SUMMERY OF THE UTILITY MODEL
The present invention aims to solve at least one of the technical problems in the related art to a certain extent.
Therefore, the utility model aims to provide an insulating monitoring system of low pressure, simple structure, the reliability is high, the fortune dimension is with low costs.
In order to achieve the purpose, the utility model provides a low-voltage insulation monitoring system, which comprises a low-voltage insulation monitoring cabinet, an upper computer and a leakage current collecting device;
The low-voltage insulation monitoring cabinet comprises: the device comprises an insulation monitoring device, a fault positioning device and a controller, wherein the insulation monitoring device and the fault positioning device are respectively connected with the controller;
The upper computer is connected with the controller through an Ethernet;
The leakage current collecting device is arranged in a power distribution loop between the low-voltage switch cabinet and the low-voltage electric equipment and is connected with the fault positioning device through a cable.

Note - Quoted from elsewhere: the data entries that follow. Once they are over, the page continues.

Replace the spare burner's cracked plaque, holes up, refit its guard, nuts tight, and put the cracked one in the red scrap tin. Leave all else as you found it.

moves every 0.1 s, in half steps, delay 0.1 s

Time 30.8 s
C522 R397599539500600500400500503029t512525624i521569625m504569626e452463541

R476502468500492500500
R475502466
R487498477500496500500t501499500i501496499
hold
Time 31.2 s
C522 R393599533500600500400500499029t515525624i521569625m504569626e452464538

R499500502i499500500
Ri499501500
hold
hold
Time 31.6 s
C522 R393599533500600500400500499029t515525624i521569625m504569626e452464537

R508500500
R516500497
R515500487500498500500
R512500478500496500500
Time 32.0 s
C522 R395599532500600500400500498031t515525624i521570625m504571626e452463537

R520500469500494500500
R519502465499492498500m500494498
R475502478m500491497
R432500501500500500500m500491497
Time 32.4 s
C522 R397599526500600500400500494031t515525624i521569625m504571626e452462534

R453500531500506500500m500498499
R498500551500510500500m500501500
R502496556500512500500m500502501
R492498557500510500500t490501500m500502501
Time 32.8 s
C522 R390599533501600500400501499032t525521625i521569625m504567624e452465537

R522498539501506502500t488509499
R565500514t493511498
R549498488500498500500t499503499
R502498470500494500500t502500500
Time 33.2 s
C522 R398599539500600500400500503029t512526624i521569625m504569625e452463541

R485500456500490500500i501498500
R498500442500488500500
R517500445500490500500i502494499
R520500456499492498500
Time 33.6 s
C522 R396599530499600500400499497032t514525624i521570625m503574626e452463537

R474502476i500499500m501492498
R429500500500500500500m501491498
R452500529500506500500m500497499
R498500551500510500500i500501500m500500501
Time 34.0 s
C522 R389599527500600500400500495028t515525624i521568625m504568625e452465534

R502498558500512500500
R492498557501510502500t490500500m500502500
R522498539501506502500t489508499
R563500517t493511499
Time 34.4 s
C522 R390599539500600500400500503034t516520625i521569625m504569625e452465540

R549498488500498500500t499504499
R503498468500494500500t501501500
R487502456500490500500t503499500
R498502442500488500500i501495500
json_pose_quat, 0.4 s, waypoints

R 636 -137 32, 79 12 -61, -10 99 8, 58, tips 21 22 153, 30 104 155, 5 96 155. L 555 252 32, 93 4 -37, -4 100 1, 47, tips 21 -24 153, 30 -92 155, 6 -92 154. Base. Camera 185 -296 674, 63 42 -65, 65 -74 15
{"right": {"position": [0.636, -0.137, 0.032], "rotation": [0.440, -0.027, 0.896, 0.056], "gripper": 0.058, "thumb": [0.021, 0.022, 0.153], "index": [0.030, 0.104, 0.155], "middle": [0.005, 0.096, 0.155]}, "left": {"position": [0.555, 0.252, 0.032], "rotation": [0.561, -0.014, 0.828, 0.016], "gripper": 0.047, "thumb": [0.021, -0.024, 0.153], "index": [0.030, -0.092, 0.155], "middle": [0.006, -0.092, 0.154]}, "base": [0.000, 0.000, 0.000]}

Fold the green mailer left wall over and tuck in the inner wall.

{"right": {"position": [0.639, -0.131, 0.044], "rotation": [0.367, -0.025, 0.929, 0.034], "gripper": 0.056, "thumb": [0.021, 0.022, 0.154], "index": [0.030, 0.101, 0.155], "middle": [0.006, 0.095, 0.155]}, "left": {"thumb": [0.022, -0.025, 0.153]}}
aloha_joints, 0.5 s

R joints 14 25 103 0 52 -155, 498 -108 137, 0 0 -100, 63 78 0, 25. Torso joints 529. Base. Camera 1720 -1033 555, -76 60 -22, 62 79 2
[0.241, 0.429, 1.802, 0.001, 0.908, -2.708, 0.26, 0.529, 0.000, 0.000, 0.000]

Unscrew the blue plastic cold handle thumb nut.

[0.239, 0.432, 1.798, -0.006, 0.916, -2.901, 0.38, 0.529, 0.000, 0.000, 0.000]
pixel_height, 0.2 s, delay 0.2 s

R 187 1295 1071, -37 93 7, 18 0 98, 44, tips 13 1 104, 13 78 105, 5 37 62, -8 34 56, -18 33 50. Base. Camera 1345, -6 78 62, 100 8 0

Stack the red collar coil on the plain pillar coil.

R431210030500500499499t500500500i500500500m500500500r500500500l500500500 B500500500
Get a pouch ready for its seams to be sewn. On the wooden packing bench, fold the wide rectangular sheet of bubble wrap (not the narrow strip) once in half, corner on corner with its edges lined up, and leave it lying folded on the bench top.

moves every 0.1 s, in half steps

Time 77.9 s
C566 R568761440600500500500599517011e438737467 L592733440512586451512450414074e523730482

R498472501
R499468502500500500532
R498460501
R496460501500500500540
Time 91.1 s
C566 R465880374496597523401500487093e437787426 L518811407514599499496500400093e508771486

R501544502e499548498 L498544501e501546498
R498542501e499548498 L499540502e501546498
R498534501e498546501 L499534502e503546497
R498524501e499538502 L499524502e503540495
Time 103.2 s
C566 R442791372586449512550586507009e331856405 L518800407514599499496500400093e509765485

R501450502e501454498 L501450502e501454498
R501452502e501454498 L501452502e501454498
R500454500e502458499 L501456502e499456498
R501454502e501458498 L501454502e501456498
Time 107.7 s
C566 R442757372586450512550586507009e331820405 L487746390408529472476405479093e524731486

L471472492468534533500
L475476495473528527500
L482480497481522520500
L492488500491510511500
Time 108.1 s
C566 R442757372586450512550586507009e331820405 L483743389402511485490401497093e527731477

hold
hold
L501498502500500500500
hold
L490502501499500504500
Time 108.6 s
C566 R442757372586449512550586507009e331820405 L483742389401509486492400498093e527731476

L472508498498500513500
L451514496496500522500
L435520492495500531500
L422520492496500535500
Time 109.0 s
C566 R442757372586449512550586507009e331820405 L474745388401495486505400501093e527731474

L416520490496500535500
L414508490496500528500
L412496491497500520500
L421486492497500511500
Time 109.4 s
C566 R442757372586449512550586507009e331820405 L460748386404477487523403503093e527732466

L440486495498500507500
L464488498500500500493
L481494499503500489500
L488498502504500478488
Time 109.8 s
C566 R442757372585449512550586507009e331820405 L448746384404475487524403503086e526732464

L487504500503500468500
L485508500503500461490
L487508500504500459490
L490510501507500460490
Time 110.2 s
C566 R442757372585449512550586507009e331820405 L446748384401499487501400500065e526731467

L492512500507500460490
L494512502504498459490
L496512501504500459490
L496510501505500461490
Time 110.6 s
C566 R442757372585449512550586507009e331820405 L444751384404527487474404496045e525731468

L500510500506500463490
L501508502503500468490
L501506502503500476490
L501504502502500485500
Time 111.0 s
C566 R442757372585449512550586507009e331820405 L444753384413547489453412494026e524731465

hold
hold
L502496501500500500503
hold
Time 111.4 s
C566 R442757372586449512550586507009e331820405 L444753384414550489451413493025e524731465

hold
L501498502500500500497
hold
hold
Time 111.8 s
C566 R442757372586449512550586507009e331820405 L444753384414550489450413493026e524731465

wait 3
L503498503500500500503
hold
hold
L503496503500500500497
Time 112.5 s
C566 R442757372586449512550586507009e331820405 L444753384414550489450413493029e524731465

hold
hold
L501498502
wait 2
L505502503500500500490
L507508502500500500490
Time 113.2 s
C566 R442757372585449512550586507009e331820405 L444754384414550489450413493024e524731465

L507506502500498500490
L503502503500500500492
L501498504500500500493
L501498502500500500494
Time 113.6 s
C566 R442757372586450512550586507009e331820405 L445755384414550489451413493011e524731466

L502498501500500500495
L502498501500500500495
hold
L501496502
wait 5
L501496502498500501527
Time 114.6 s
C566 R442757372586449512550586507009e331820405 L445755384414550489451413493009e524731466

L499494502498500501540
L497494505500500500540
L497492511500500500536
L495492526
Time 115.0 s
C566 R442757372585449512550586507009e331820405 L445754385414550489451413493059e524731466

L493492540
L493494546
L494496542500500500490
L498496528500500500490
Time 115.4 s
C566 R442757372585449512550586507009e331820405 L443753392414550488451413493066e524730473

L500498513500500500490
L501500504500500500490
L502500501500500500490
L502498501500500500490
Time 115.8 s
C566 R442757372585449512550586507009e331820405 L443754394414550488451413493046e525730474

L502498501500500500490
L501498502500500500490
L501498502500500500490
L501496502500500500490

According to the utility model discloses an embodiment, the insulation monitoring device pass through the cable with the low tension switchgear with leak current collection system between the cable junction.
According to the utility model discloses an embodiment, the insulation monitoring device pass through the cable with cable junction between low tension switchgear and step-down transformer.
According to an embodiment of the present invention, the insulation monitoring devices correspond one-to-one to the step-down transformers;
The number of the power distribution loops is multiple, and each power distribution loop corresponds to one leakage current acquisition device;
The number of the fault positioning devices is at least one, and each fault positioning device corresponds to at least one electric leakage acquisition device.
According to the utility model discloses an embodiment, be provided with the status indicator lamp of distribution circuit on the fault locating device, the status indicator lamp with the distribution circuit one-to-one.
According to the utility model discloses an embodiment, the low pressure insulation monitoring still is provided with alarm device on the cupboard, alarm device with the controller is connected.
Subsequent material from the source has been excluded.